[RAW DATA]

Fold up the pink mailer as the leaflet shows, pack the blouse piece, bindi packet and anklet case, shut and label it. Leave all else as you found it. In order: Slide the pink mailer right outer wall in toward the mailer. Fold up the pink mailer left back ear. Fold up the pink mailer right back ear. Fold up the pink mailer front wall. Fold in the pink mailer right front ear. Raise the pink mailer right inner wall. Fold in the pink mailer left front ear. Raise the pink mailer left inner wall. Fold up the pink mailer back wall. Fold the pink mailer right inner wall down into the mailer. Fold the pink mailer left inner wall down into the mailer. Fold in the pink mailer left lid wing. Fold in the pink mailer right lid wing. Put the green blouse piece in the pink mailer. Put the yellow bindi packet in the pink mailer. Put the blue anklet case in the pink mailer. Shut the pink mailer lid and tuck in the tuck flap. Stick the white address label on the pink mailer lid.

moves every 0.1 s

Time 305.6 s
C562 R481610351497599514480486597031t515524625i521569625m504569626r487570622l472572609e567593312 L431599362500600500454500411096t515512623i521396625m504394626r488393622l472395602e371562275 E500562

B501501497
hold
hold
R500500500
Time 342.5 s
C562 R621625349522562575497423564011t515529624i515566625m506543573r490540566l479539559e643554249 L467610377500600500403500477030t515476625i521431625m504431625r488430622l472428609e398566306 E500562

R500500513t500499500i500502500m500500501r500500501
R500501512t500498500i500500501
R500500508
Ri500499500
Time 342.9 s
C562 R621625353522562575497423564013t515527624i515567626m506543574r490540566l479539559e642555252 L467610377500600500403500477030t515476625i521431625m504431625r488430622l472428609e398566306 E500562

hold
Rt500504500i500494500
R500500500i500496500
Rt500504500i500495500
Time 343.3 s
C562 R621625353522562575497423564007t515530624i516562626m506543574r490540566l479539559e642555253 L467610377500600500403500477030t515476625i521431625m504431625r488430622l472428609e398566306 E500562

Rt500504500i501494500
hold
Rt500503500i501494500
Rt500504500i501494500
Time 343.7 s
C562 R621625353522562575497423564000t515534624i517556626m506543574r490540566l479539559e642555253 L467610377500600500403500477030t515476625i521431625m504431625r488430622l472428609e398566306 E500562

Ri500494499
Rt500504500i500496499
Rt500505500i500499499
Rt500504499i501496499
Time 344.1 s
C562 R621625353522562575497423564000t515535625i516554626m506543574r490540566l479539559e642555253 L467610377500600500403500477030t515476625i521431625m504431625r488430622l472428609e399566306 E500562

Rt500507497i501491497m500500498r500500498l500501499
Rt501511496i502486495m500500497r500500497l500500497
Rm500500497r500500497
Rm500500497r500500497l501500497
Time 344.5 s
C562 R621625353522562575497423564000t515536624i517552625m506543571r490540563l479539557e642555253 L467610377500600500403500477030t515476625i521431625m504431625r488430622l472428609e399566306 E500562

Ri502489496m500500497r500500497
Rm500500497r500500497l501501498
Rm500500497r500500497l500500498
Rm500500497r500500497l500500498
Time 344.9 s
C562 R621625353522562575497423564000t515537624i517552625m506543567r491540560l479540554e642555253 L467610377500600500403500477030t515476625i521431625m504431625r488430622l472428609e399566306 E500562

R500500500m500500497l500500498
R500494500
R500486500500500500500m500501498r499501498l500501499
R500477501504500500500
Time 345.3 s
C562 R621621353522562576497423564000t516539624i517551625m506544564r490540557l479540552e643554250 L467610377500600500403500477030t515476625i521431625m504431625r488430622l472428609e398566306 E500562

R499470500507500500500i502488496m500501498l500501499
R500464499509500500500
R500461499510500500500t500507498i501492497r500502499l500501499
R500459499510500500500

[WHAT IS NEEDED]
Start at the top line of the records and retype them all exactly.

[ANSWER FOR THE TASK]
Fold up the pink mailer as the leaflet shows, pack the blouse piece, bindi packet and anklet case, shut and label it. Leave all else as you found it. In order: Slide the pink mailer right outer wall in toward the mailer. Fold up the pink mailer left back ear. Fold up the pink mailer right back ear. Fold up the pink mailer front wall. Fold in the pink mailer right front ear. Raise the pink mailer right inner wall. Fold in the pink mailer left front ear. Raise the pink mailer left inner wall. Fold up the pink mailer back wall. Fold the pink mailer right inner wall down into the mailer. Fold the pink mailer left inner wall down into the mailer. Fold in the pink mailer left lid wing. Fold in the pink mailer right lid wing. Put the green blouse piece in the pink mailer. Put the yellow bindi packet in the pink mailer. Put the blue anklet case in the pink mailer. Shut the pink mailer lid and tuck in the tuck flap. Stick the white address label on the pink mailer lid.

moves every 0.1 s

Time 305.6 s
C562 R481610351497599514480486597031t515524625i521569625m504569626r487570622l472572609e567593312 L431599362500600500454500411096t515512623i521396625m504394626r488393622l472395602e371562275 E500562

B501501497
hold
hold
R500500500
Time 342.5 s
C562 R621625349522562575497423564011t515529624i515566625m506543573r490540566l479539559e643554249 L467610377500600500403500477030t515476625i521431625m504431625r488430622l472428609e398566306 E500562

R500500513t500499500i500502500m500500501r500500501
R500501512t500498500i500500501
R500500508
Ri500499500
Time 342.9 s
C562 R621625353522562575497423564013t515527624i515567626m506543574r490540566l479539559e642555252 L467610377500600500403500477030t515476625i521431625m504431625r488430622l472428609e398566306 E500562

hold
Rt500504500i500494500
R500500500i500496500
Rt500504500i500495500
Time 343.3 s
C562 R621625353522562575497423564007t515530624i516562626m506543574r490540566l479539559e642555253 L467610377500600500403500477030t515476625i521431625m504431625r488430622l472428609e398566306 E500562

Rt500504500i501494500
hold
Rt500503500i501494500
Rt500504500i501494500
Time 343.7 s
C562 R621625353522562575497423564000t515534624i517556626m506543574r490540566l479539559e642555253 L467610377500600500403500477030t515476625i521431625m504431625r488430622l472428609e398566306 E500562

Ri500494499
Rt500504500i500496499
Rt500505500i500499499
Rt500504499i501496499
Time 344.1 s
C562 R621625353522562575497423564000t515535625i516554626m506543574r490540566l479539559e642555253 L467610377500600500403500477030t515476625i521431625m504431625r488430622l472428609e399566306 E500562

Rt500507497i501491497m500500498r500500498l500501499
Rt501511496i502486495m500500497r500500497l500500497
Rm500500497r500500497
Rm500500497r500500497l501500497
Time 344.5 s
C562 R621625353522562575497423564000t515536624i517552625m506543571r490540563l479539557e642555253 L467610377500600500403500477030t515476625i521431625m504431625r488430622l472428609e399566306 E500562

Ri502489496m500500497r500500497
Rm500500497r500500497l501501498
Rm500500497r500500497l500500498
Rm500500497r500500497l500500498
Time 344.9 s
C562 R621625353522562575497423564000t515537624i517552625m506543567r491540560l479540554e642555253 L467610377500600500403500477030t515476625i521431625m504431625r488430622l472428609e399566306 E500562

R500500500m500500497l500500498
R500494500
R500486500500500500500m500501498r499501498l500501499
R500477501504500500500
Time 345.3 s
C562 R621621353522562576497423564000t516539624i517551625m506544564r490540557l479540552e643554250 L467610377500600500403500477030t515476625i521431625m504431625r488430622l472428609e398566306 E500562

R499470500507500500500i502488496m500501498l500501499
R500464499509500500500
R500461499510500500500t500507498i501492497r500502499l500501499
R500459499510500500500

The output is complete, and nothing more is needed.